India grows a variety of coarse grains — including sorghum, pearl millet, maize, barley, and finger millet — as well as many ‘small millets’ such as kodo millet, little millet, foxtail millet, proso millet, and barnyard millet.

However, the land devoted to cultivating millets has been steadily shrinking. According to a 2014 agricultural ministry status paper, the area under coarse grains shrank from 44.35 million hectares to 26.42 million hectares between the years 1966 and 2012.

The paper blamed India’s ‘green revolution’ in the mid-1960s, which focused on cultivation of wheat and rice to meet food security demands, for the decline of the area of coarse cereals. While wheat and rice received research, extension and market support, on the supply side there was a marked shift away from coarse grains, which it says had negative consequences for dietary micronutrients.

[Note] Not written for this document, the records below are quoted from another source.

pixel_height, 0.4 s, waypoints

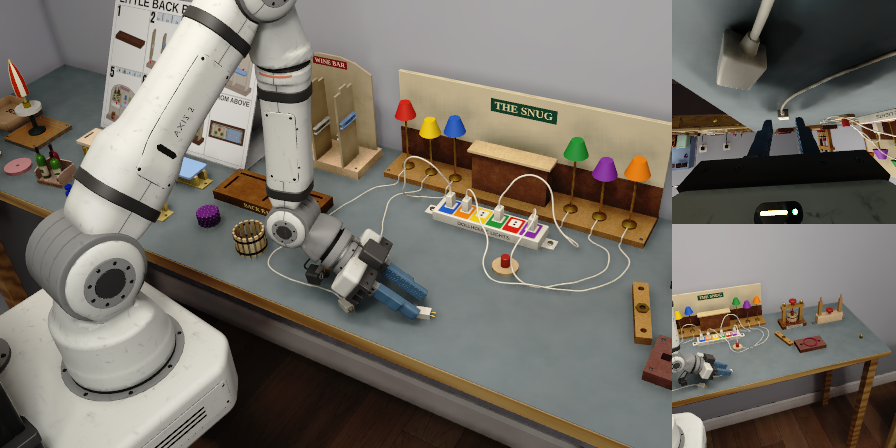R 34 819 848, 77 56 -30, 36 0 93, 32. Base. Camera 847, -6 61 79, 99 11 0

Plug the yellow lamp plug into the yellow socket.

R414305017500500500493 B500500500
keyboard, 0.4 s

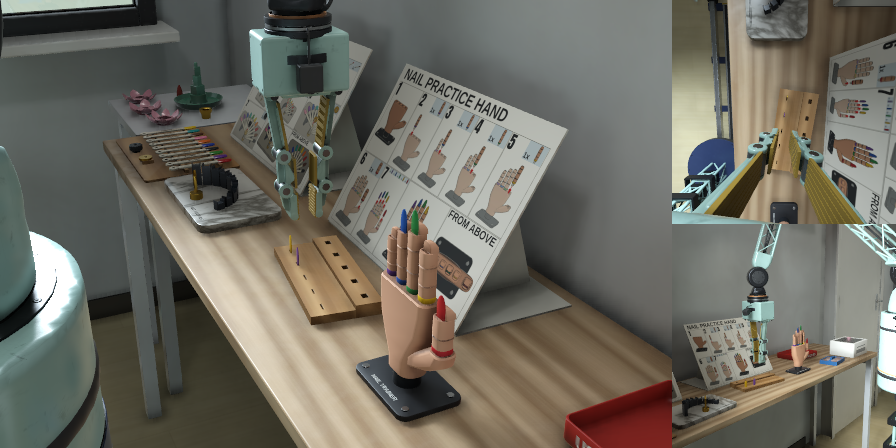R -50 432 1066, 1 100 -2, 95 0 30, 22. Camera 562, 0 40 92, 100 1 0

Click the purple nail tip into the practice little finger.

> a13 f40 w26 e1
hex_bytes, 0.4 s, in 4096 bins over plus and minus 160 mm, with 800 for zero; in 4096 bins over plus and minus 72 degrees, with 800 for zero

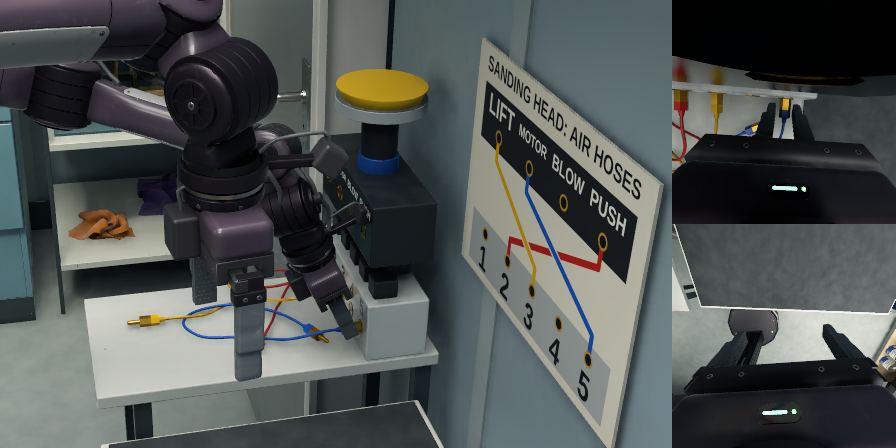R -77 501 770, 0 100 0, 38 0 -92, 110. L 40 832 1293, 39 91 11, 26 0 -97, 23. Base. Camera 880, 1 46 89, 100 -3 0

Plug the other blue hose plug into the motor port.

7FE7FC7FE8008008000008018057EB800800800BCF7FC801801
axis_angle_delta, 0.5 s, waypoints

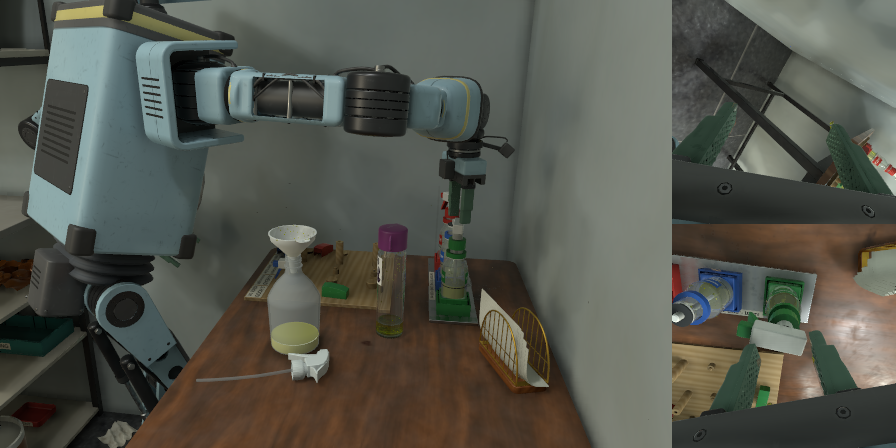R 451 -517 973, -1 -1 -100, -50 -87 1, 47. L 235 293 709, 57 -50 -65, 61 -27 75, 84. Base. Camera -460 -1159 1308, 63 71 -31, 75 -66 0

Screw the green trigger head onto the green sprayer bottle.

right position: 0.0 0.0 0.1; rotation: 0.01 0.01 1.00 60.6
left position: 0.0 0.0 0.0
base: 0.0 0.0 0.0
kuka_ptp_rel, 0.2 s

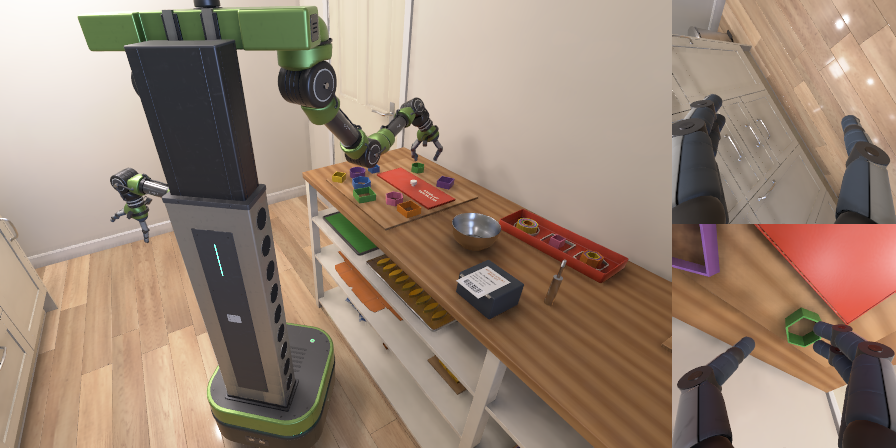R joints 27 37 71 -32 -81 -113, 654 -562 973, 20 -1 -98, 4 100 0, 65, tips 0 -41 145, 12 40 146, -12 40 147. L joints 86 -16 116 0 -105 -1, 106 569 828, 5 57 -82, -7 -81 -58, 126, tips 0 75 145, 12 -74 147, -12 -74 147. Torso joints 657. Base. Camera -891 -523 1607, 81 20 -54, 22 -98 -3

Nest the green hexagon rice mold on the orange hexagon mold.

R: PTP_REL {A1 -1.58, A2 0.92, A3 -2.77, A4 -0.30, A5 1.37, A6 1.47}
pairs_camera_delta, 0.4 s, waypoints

Relying on India’s National Sample Survey of Consumption Expenditure (2011‒12), Rao and his colleagues determined that around 500 million people, or more than two-thirds of the Indian population, are now affected by deficiencies in protein and micronutrients such as iron, zinc, and vitamin A.

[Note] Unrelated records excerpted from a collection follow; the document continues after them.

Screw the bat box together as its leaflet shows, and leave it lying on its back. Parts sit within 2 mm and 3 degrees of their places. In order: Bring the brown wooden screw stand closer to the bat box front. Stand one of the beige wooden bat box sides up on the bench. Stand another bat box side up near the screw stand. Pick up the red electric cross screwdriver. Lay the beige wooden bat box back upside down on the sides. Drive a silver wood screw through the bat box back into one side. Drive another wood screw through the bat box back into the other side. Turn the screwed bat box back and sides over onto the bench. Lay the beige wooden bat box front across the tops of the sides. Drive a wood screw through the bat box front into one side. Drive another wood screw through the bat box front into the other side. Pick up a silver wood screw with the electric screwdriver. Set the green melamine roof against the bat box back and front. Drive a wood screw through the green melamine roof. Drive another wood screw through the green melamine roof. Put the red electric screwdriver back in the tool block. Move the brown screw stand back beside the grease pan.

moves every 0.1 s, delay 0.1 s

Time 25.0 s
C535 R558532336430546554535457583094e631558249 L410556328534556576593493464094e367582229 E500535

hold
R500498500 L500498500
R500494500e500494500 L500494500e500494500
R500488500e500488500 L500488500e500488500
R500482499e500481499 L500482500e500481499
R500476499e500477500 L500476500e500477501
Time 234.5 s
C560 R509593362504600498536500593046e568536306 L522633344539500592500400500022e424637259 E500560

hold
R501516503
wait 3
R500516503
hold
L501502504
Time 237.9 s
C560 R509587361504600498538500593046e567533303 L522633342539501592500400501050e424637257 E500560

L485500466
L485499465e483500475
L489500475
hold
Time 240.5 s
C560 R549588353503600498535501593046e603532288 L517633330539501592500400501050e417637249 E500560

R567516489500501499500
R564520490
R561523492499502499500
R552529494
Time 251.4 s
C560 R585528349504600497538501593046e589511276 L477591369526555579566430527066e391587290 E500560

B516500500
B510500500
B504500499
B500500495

“We compared nutritional information for different food types including rice, cereals, meat, and dairy products and looked at costs to households and levels of GhG emissions in various scenarios, including those with subsidies,” says Rao.

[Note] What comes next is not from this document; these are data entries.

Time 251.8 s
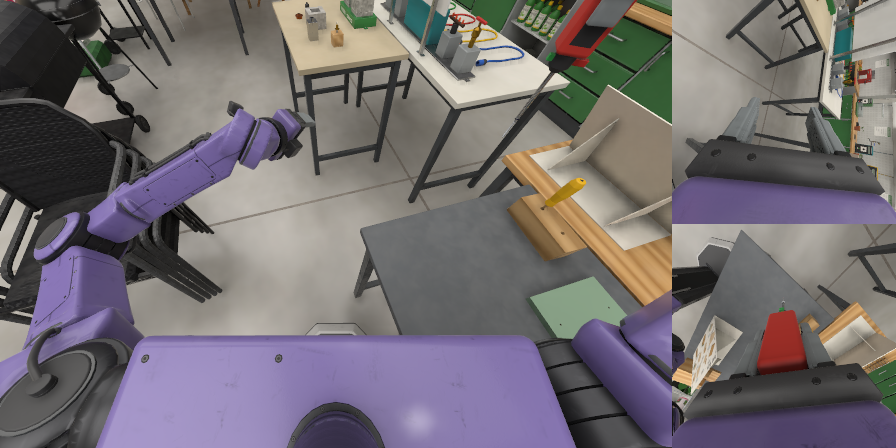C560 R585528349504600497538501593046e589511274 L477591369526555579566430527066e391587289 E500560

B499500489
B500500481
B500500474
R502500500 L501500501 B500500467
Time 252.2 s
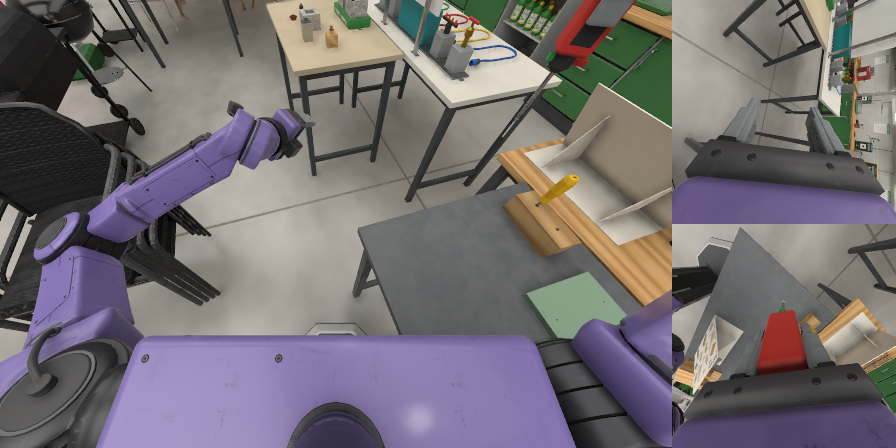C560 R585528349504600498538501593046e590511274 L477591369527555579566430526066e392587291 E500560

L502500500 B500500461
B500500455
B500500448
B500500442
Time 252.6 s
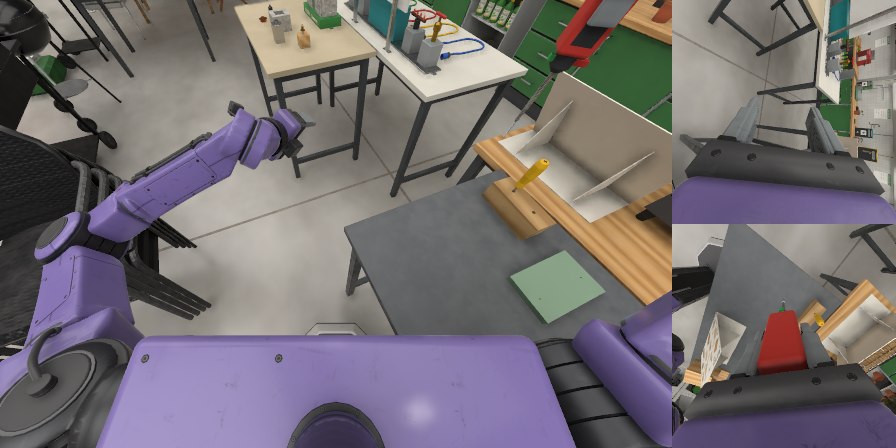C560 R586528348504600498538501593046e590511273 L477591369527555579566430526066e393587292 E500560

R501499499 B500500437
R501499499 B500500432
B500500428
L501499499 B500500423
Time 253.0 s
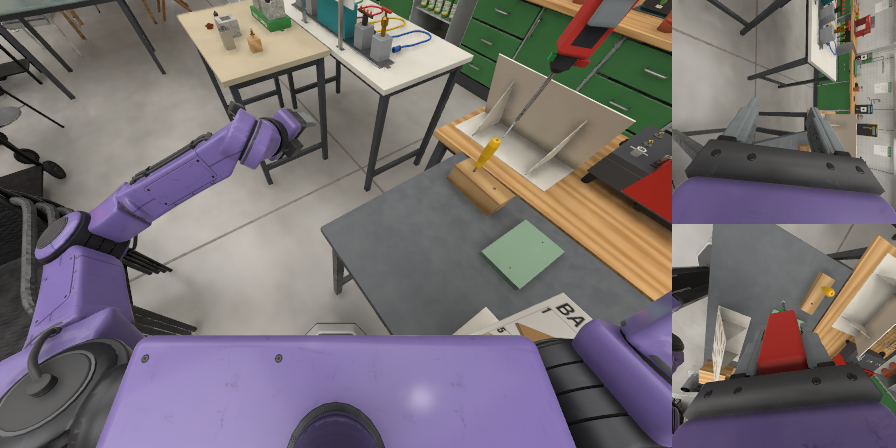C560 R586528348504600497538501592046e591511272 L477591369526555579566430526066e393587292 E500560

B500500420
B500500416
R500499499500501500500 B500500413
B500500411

The worst of these life-threatening deficiencies is iron (90 percent), followed by Vitamin A (85 percent) and protein (50 percent).

The study also shows that micronutrient deficiency to be worse in India’s urban areas than in the rural hinterland.

Devinder Sharma, a leading agro-economist, agrees. Sharma is chair of the Forum for Biotechnology and Food Security, a New Delhi-based collective of agriculture scientists, economists, biotechnologists, farmers, and environmentalists. “The result of policies that orphaned coarse grains, while favouring fine grains and cash crops such as soybeans and cotton, is now painfully evident as widespread micronutrient deficiencies,” he says.

Rao tells SciDev.Net that nutrient deficiencies were found less in the wheat-eating northern and western areas of the country than in the south and east, where rice is the staple food. “We have very detailed results in our study for optimal diets by region, but the main outcome for all regions is the need to shift away from rice,” he says.

According to Rao, nutrient deficiency can be overcome within existing household budgets by diversifying diets to include coarse cereals, pulses, and leafy vegetables, and by reducing rice intake.

Additionally, if the suggested dietary changes are made, India’s agricultural GhG emissions could be reduced by up to 25 per cent, according to the study. Rice paddies are a human-made source of methane, a GhG, but one that can be controlled.

Methane is produced by bacteria that digest straw ploughed back into fields in paddy fields to enrich it. Carbon dioxide is released when farmers resort to burning as a cheap way to get rid of agricultural residues.

However, current agricultural and food pricing policies may act as an impediment to dietary shifts, Rao says.